October 29: Special Inamori Center Event, as part of International Peace and War Summit: see http://www.case.edu/provost/inamori/peacesummit/.

November 5: Max Mehlman, Professor of Law: Why We Need Death Panels.

November 12: Kelly McMann, Associate Professor of Political Science: Unrest in Kyrgyzstan and Its Implications for the War in Afghanistan.

November 19: Jessica Green, Assistant Professor of Political Science: Global Responses to Greenhouse Gases.

December 3: Paul Ernsberger, Associate Professor of Nutrition: Health At Any Size.

The Friday Lunch discussions are held on the lower (ground) level of Crawford Hall. Visitors with mobility issues may find it easiest to take advantage of special arrangements we have made. On most Fridays, a few parking spaces in the V.I.P. lot in between Crawford Hall and Amasa Stone Chapel are held for participants in the lunch discussion. Overflow parking is also available in the Severance Hall parking garage on East Boulevard.

Visitors then can avoid walking up the hill to the first floor of Crawford by entering the building on the ground level, through the garage area under the building. The further door on the left in that garage will be left unlocked during the period before the Friday lunch. On occasion, parking will be unavailable because of other university events.
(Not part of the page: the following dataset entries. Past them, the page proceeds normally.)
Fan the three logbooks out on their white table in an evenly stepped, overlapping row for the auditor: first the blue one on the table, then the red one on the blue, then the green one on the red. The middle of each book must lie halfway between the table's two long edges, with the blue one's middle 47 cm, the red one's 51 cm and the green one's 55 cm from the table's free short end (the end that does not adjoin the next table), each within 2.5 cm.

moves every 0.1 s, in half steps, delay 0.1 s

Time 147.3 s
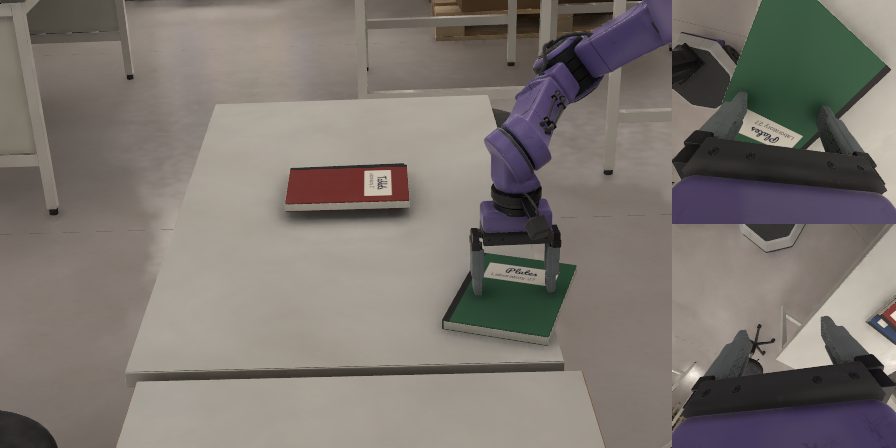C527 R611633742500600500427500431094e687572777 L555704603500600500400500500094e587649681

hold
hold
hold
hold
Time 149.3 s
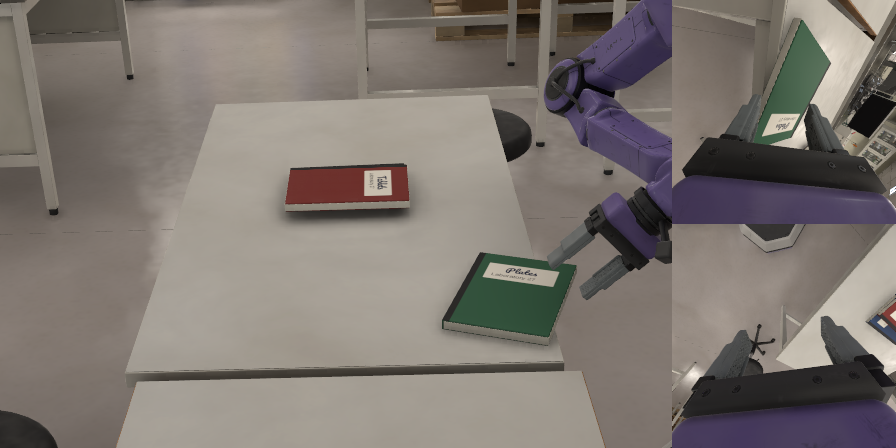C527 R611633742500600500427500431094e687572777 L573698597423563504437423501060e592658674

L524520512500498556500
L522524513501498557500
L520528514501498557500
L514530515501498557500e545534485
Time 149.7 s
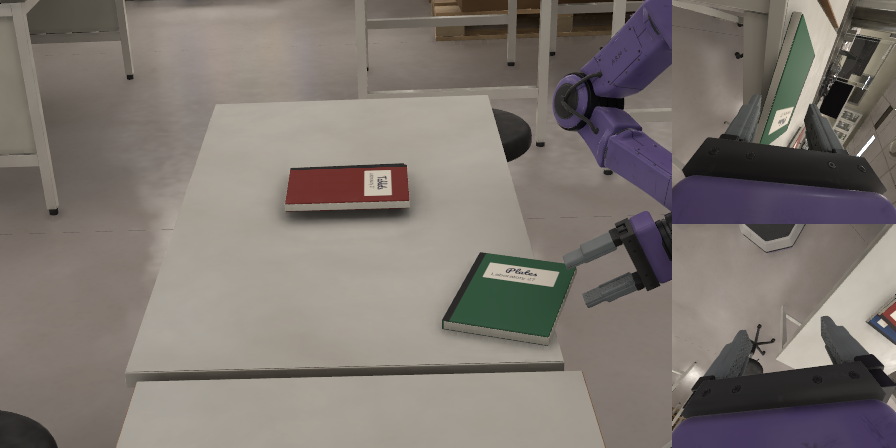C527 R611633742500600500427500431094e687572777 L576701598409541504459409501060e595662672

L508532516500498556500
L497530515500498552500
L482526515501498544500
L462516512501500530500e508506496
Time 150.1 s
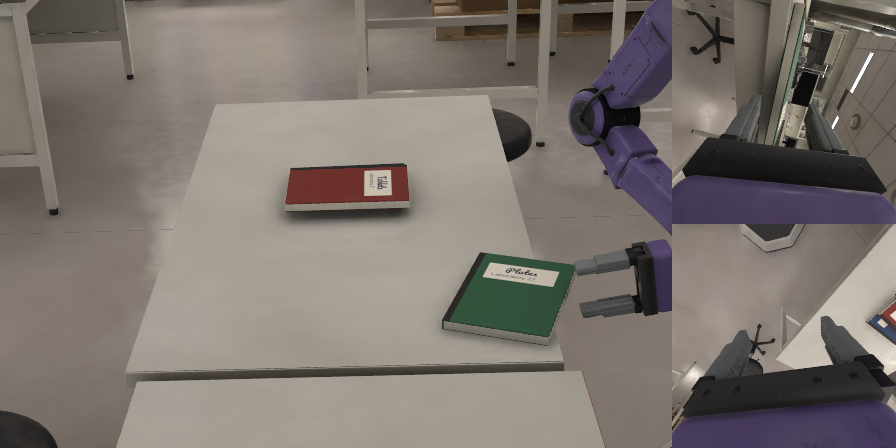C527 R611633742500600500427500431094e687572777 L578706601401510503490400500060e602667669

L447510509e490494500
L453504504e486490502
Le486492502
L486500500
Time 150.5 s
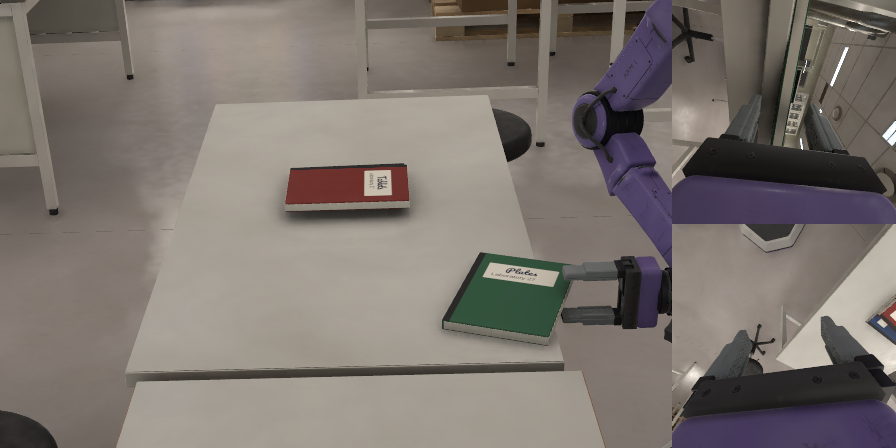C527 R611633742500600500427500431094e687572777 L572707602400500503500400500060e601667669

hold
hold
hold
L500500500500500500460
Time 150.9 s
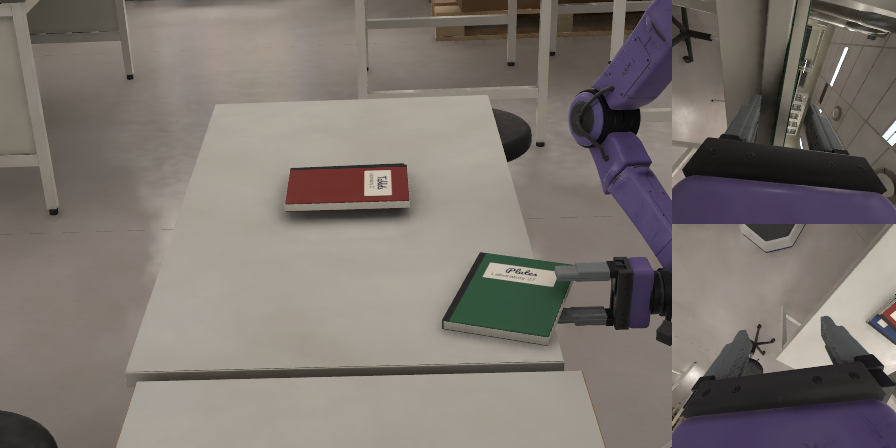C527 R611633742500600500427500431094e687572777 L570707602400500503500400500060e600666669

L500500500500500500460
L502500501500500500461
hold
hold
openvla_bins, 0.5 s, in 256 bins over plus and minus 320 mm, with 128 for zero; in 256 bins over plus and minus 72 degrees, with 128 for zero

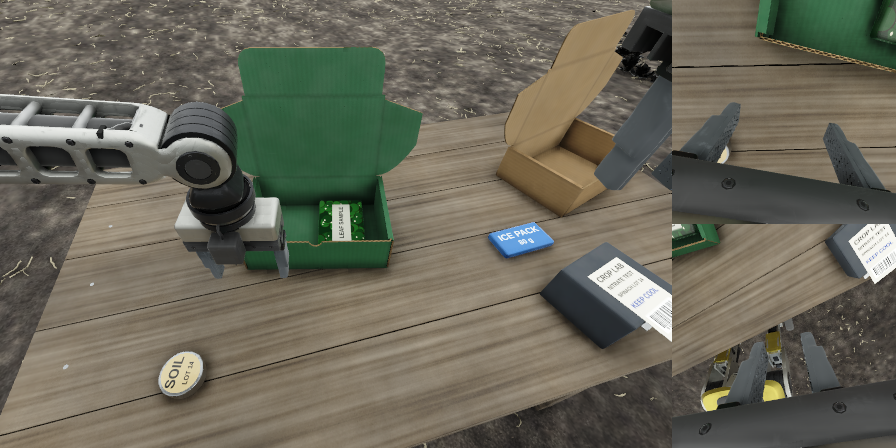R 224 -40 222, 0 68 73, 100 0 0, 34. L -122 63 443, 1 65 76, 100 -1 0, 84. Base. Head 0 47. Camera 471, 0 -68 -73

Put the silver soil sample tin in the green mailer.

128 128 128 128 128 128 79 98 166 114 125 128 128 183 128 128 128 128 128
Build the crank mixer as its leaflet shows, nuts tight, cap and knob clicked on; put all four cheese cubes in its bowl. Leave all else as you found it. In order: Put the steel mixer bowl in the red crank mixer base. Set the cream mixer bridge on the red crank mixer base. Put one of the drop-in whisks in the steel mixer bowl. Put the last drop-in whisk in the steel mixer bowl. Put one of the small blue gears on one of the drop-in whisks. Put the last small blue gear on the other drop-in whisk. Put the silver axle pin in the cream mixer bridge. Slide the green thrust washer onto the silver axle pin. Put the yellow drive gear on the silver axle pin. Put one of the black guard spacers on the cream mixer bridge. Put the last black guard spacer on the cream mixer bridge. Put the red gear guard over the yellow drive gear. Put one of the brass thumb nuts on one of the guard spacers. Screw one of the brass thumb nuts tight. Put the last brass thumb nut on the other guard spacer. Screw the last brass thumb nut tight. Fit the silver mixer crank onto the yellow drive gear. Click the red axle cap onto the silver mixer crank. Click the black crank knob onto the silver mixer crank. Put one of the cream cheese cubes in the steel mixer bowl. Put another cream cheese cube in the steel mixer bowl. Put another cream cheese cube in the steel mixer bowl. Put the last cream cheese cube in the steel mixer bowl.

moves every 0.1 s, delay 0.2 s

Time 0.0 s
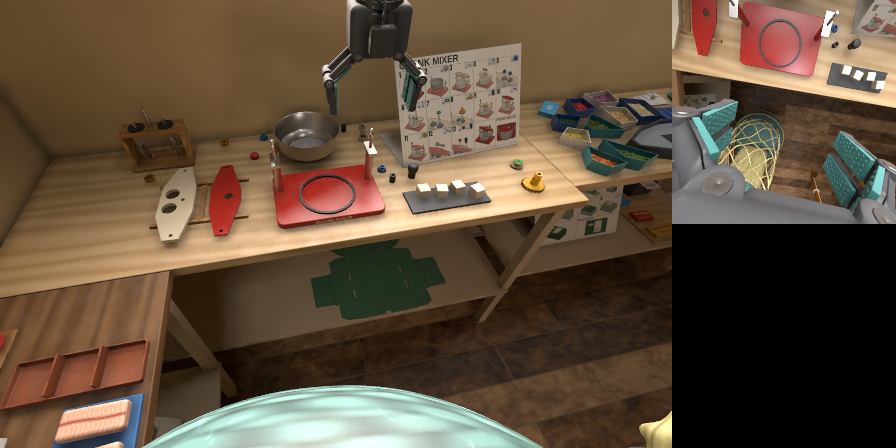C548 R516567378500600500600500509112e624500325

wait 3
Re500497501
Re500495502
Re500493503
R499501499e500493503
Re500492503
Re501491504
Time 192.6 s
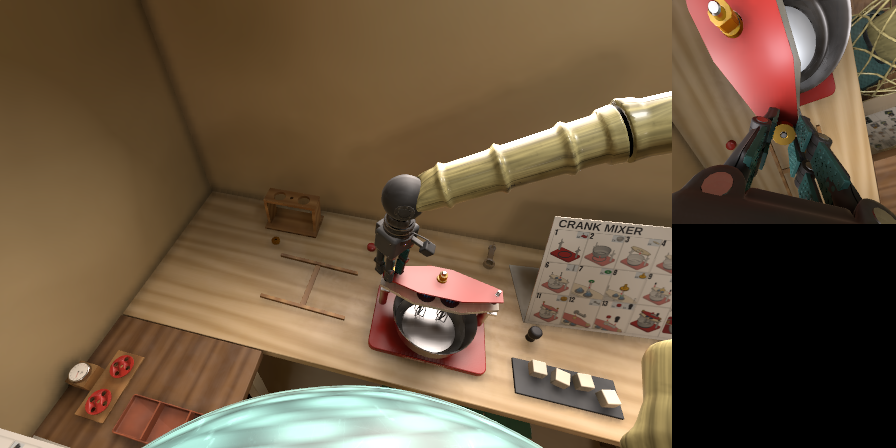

For more information about these and other Center for Policy Studies programs, please see http://policy.case.edu.

September 21, 2010

Upcoming Events

2010 Midterm Election Preview

September 24, 2010 7:30-9 p.m., Mandel Center Building, Room 115, 11402 Bellflower Road, Cleveland, OH

A panel discussion featuring: Jerry Austin one of America’s most experienced and most successful strategists and advisors, having operated his own marketing and political consulting firm for more than 30 years and Mark Weaver a national political communications expert with more than two decades of high-level experience, having counseled clients at the national level and in 16 states.

For more information please visit the Center for Policy Studies web site.


The Budget Deficit: How Big an Issue, and What Should Be Done About It.

September 25, 2010 12:30-2 p.m., Mandel Center Building, Room 115, 11402 Bellflower Road, Cleveland, OH

A panel discussion featuring: Josh Gordon, Ph.D. the Policy Director of The Concord Coalition, a nonpartisan, grass roots organization dedicated to educating the public about federal budget issues and their consequences for the future and Dean Baker, Ph.D., a nationally known economist and co-director of the Center for Economic and Policy Research in Washington, DC.